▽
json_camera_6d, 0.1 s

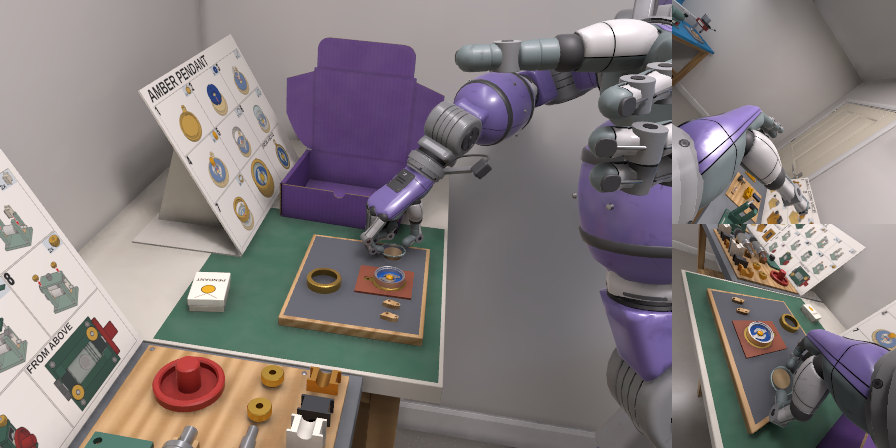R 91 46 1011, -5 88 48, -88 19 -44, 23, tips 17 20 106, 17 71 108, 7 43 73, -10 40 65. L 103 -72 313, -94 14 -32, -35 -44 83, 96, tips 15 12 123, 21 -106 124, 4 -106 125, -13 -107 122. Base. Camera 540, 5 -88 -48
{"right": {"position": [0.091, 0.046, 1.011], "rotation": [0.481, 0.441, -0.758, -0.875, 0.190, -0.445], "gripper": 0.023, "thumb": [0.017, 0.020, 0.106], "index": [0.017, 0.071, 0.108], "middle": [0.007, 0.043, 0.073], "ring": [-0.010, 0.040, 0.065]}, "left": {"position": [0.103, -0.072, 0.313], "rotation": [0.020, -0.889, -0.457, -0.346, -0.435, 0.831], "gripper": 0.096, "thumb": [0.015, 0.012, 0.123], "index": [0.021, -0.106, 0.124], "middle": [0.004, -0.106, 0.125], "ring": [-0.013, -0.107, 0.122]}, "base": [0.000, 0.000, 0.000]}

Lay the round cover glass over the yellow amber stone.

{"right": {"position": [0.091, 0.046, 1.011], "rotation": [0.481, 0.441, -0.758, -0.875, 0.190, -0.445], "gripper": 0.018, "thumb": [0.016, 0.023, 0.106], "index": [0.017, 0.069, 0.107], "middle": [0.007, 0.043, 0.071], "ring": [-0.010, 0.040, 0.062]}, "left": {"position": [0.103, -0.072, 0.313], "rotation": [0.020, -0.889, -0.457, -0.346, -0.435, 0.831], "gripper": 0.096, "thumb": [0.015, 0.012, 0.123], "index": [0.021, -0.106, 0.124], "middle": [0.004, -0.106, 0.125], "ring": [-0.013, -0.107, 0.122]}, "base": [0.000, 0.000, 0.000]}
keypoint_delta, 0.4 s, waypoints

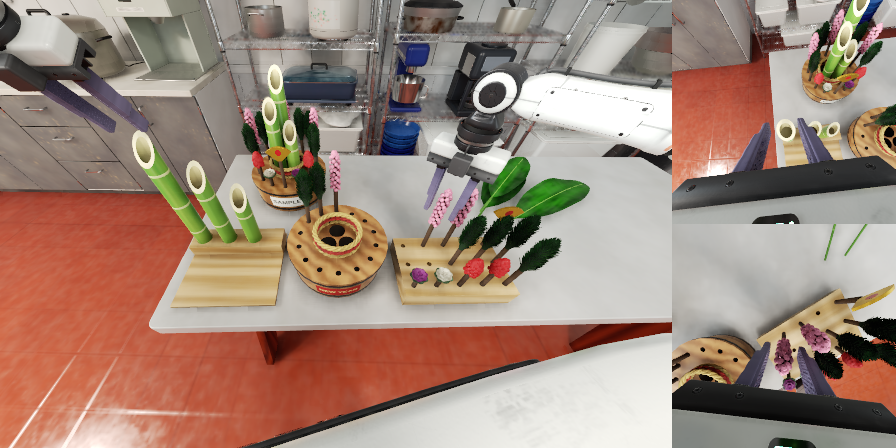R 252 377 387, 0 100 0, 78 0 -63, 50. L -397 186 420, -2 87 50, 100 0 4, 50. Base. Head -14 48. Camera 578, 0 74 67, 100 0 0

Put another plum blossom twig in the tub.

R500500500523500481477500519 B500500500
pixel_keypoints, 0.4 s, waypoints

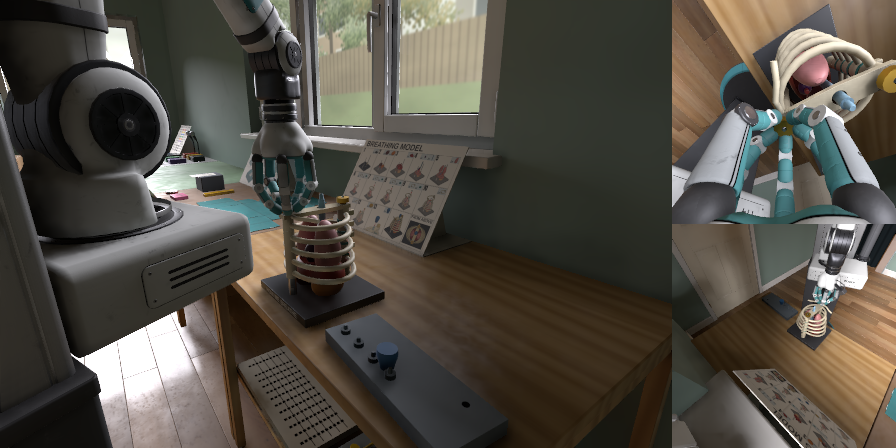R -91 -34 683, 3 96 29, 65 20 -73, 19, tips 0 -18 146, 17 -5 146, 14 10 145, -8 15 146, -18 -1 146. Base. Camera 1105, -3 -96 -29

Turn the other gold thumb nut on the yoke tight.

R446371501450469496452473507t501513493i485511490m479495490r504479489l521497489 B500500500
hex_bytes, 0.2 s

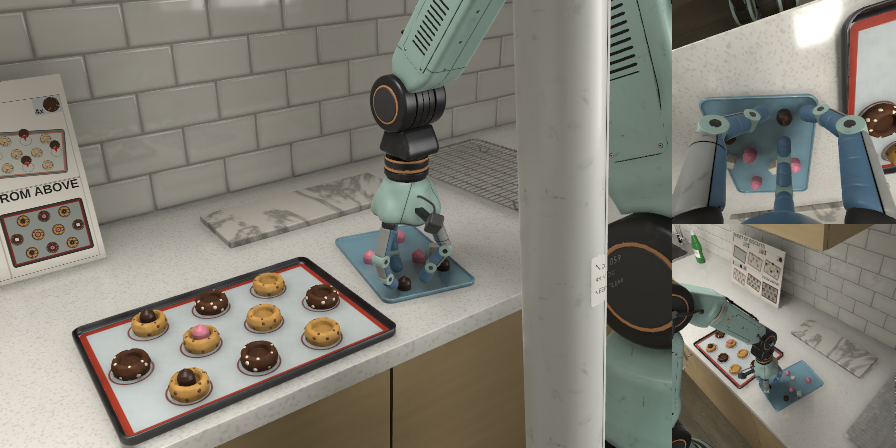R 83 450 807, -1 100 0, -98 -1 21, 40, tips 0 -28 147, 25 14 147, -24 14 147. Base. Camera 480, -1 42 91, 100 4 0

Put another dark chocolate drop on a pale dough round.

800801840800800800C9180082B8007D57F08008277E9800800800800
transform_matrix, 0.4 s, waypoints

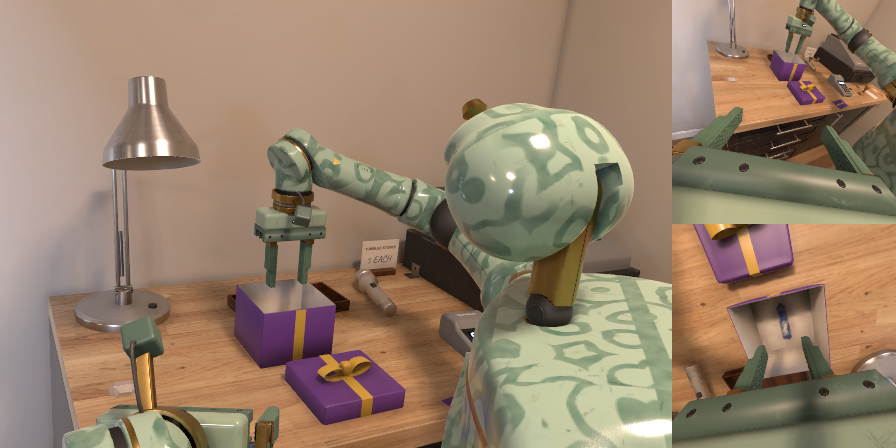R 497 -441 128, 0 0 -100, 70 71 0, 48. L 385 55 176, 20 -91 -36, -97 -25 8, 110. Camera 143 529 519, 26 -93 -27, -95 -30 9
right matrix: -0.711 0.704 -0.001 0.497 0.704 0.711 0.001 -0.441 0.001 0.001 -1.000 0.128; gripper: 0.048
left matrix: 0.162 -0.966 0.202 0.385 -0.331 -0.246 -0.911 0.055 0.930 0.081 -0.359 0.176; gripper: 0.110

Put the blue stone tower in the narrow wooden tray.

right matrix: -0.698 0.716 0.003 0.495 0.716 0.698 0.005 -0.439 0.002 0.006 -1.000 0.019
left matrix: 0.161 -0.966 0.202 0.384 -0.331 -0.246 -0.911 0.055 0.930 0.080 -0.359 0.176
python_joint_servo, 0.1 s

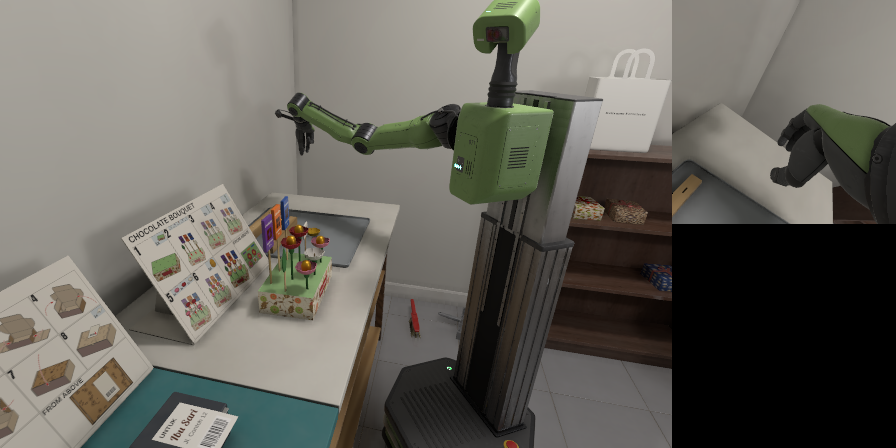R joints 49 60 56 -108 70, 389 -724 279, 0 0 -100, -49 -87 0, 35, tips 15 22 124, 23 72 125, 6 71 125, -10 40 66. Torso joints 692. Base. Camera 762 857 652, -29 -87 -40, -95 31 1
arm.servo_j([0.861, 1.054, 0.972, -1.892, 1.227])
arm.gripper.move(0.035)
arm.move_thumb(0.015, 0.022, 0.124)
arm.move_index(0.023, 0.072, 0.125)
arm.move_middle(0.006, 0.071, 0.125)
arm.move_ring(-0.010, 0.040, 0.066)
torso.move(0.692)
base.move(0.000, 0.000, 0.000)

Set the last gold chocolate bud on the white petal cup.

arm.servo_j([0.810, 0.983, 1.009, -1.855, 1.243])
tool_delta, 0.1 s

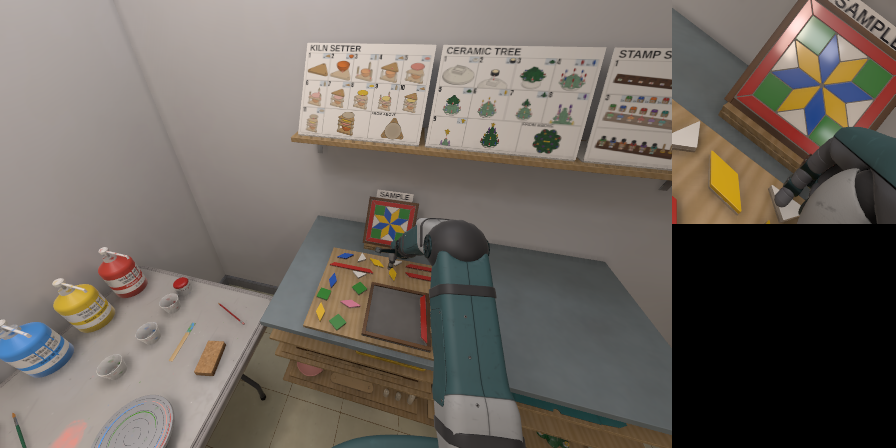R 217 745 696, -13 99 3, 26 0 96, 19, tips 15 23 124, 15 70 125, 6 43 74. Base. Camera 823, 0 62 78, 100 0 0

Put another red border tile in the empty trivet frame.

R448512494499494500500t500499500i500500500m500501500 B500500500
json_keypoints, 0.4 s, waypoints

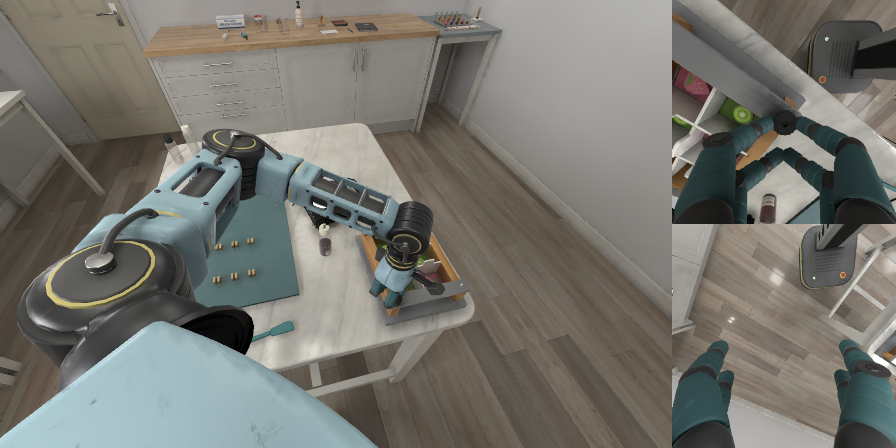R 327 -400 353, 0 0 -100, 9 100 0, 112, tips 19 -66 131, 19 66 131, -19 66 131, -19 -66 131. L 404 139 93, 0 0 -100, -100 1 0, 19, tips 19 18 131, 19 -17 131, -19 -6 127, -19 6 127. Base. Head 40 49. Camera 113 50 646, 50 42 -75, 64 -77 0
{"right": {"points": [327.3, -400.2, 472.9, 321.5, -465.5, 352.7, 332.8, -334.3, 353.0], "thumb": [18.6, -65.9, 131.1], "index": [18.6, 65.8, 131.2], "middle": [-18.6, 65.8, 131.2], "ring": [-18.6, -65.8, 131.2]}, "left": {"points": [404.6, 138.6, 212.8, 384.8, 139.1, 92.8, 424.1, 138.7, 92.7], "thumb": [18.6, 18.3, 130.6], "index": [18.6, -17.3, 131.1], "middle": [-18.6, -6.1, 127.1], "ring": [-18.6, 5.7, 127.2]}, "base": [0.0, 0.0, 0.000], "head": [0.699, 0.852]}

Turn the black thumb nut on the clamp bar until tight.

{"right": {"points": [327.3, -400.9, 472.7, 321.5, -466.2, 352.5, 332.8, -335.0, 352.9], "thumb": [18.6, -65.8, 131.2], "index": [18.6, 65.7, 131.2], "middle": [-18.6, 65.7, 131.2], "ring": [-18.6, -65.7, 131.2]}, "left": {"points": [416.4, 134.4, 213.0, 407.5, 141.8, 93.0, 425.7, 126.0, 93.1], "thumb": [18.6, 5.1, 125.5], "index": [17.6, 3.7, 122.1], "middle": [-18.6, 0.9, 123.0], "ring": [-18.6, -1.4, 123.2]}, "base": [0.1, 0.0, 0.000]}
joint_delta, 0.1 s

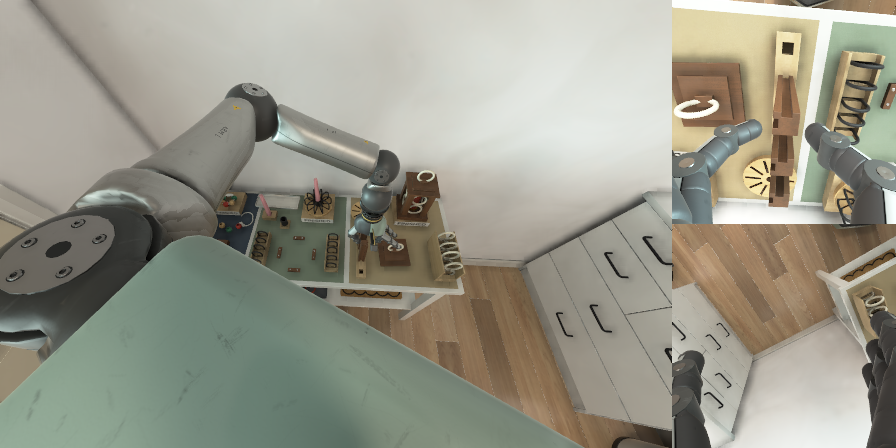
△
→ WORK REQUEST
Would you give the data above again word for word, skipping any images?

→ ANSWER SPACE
json_camera_6d, 0.1 s

R 91 46 1011, -5 88 48, -88 19 -44, 23, tips 17 20 106, 17 71 108, 7 43 73, -10 40 65. L 103 -72 313, -94 14 -32, -35 -44 83, 96, tips 15 12 123, 21 -106 124, 4 -106 125, -13 -107 122. Base. Camera 540, 5 -88 -48
{"right": {"position": [0.091, 0.046, 1.011], "rotation": [0.481, 0.441, -0.758, -0.875, 0.190, -0.445], "gripper": 0.023, "thumb": [0.017, 0.020, 0.106], "index": [0.017, 0.071, 0.108], "middle": [0.007, 0.043, 0.073], "ring": [-0.010, 0.040, 0.065]}, "left": {"position": [0.103, -0.072, 0.313], "rotation": [0.020, -0.889, -0.457, -0.346, -0.435, 0.831], "gripper": 0.096, "thumb": [0.015, 0.012, 0.123], "index": [0.021, -0.106, 0.124], "middle": [0.004, -0.106, 0.125], "ring": [-0.013, -0.107, 0.122]}, "base": [0.000, 0.000, 0.000]}

Lay the round cover glass over the yellow amber stone.

{"right": {"position": [0.091, 0.046, 1.011], "rotation": [0.481, 0.441, -0.758, -0.875, 0.190, -0.445], "gripper": 0.018, "thumb": [0.016, 0.023, 0.106], "index": [0.017, 0.069, 0.107], "middle": [0.007, 0.043, 0.071], "ring": [-0.010, 0.040, 0.062]}, "left": {"position": [0.103, -0.072, 0.313], "rotation": [0.020, -0.889, -0.457, -0.346, -0.435, 0.831], "gripper": 0.096, "thumb": [0.015, 0.012, 0.123], "index": [0.021, -0.106, 0.124], "middle": [0.004, -0.106, 0.125], "ring": [-0.013, -0.107, 0.122]}, "base": [0.000, 0.000, 0.000]}
keypoint_delta, 0.4 s, waypoints

R 252 377 387, 0 100 0, 78 0 -63, 50. L -397 186 420, -2 87 50, 100 0 4, 50. Base. Head -14 48. Camera 578, 0 74 67, 100 0 0

Put another plum blossom twig in the tub.

R500500500523500481477500519 B500500500
pixel_keypoints, 0.4 s, waypoints

R -91 -34 683, 3 96 29, 65 20 -73, 19, tips 0 -18 146, 17 -5 146, 14 10 145, -8 15 146, -18 -1 146. Base. Camera 1105, -3 -96 -29

Turn the other gold thumb nut on the yoke tight.

R446371501450469496452473507t501513493i485511490m479495490r504479489l521497489 B500500500
hex_bytes, 0.2 s

R 83 450 807, -1 100 0, -98 -1 21, 40, tips 0 -28 147, 25 14 147, -24 14 147. Base. Camera 480, -1 42 91, 100 4 0

Put another dark chocolate drop on a pale dough round.

800801840800800800C9180082B8007D57F08008277E9800800800800
transform_matrix, 0.4 s, waypoints

R 497 -441 128, 0 0 -100, 70 71 0, 48. L 385 55 176, 20 -91 -36, -97 -25 8, 110. Camera 143 529 519, 26 -93 -27, -95 -30 9
right matrix: -0.711 0.704 -0.001 0.497 0.704 0.711 0.001 -0.441 0.001 0.001 -1.000 0.128; gripper: 0.048
left matrix: 0.162 -0.966 0.202 0.385 -0.331 -0.246 -0.911 0.055 0.930 0.081 -0.359 0.176; gripper: 0.110

Put the blue stone tower in the narrow wooden tray.

right matrix: -0.698 0.716 0.003 0.495 0.716 0.698 0.005 -0.439 0.002 0.006 -1.000 0.019
left matrix: 0.161 -0.966 0.202 0.384 -0.331 -0.246 -0.911 0.055 0.930 0.080 -0.359 0.176
python_joint_servo, 0.1 s

R joints 49 60 56 -108 70, 389 -724 279, 0 0 -100, -49 -87 0, 35, tips 15 22 124, 23 72 125, 6 71 125, -10 40 66. Torso joints 692. Base. Camera 762 857 652, -29 -87 -40, -95 31 1
arm.servo_j([0.861, 1.054, 0.972, -1.892, 1.227])
arm.gripper.move(0.035)
arm.move_thumb(0.015, 0.022, 0.124)
arm.move_index(0.023, 0.072, 0.125)
arm.move_middle(0.006, 0.071, 0.125)
arm.move_ring(-0.010, 0.040, 0.066)
torso.move(0.692)
base.move(0.000, 0.000, 0.000)

Set the last gold chocolate bud on the white petal cup.

arm.servo_j([0.810, 0.983, 1.009, -1.855, 1.243])
tool_delta, 0.1 s

R 217 745 696, -13 99 3, 26 0 96, 19, tips 15 23 124, 15 70 125, 6 43 74. Base. Camera 823, 0 62 78, 100 0 0

Put another red border tile in the empty trivet frame.

R448512494499494500500t500499500i500500500m500501500 B500500500
json_keypoints, 0.4 s, waypoints

R 327 -400 353, 0 0 -100, 9 100 0, 112, tips 19 -66 131, 19 66 131, -19 66 131, -19 -66 131. L 404 139 93, 0 0 -100, -100 1 0, 19, tips 19 18 131, 19 -17 131, -19 -6 127, -19 6 127. Base. Head 40 49. Camera 113 50 646, 50 42 -75, 64 -77 0
{"right": {"points": [327.3, -400.2, 472.9, 321.5, -465.5, 352.7, 332.8, -334.3, 353.0], "thumb": [18.6, -65.9, 131.1], "index": [18.6, 65.8, 131.2], "middle": [-18.6, 65.8, 131.2], "ring": [-18.6, -65.8, 131.2]}, "left": {"points": [404.6, 138.6, 212.8, 384.8, 139.1, 92.8, 424.1, 138.7, 92.7], "thumb": [18.6, 18.3, 130.6], "index": [18.6, -17.3, 131.1], "middle": [-18.6, -6.1, 127.1], "ring": [-18.6, 5.7, 127.2]}, "base": [0.0, 0.0, 0.000], "head": [0.699, 0.852]}

Turn the black thumb nut on the clamp bar until tight.

{"right": {"points": [327.3, -400.9, 472.7, 321.5, -466.2, 352.5, 332.8, -335.0, 352.9], "thumb": [18.6, -65.8, 131.2], "index": [18.6, 65.7, 131.2], "middle": [-18.6, 65.7, 131.2], "ring": [-18.6, -65.7, 131.2]}, "left": {"points": [416.4, 134.4, 213.0, 407.5, 141.8, 93.0, 425.7, 126.0, 93.1], "thumb": [18.6, 5.1, 125.5], "index": [17.6, 3.7, 122.1], "middle": [-18.6, 0.9, 123.0], "ring": [-18.6, -1.4, 123.2]}, "base": [0.1, 0.0, 0.000]}
joint_delta, 0.1 s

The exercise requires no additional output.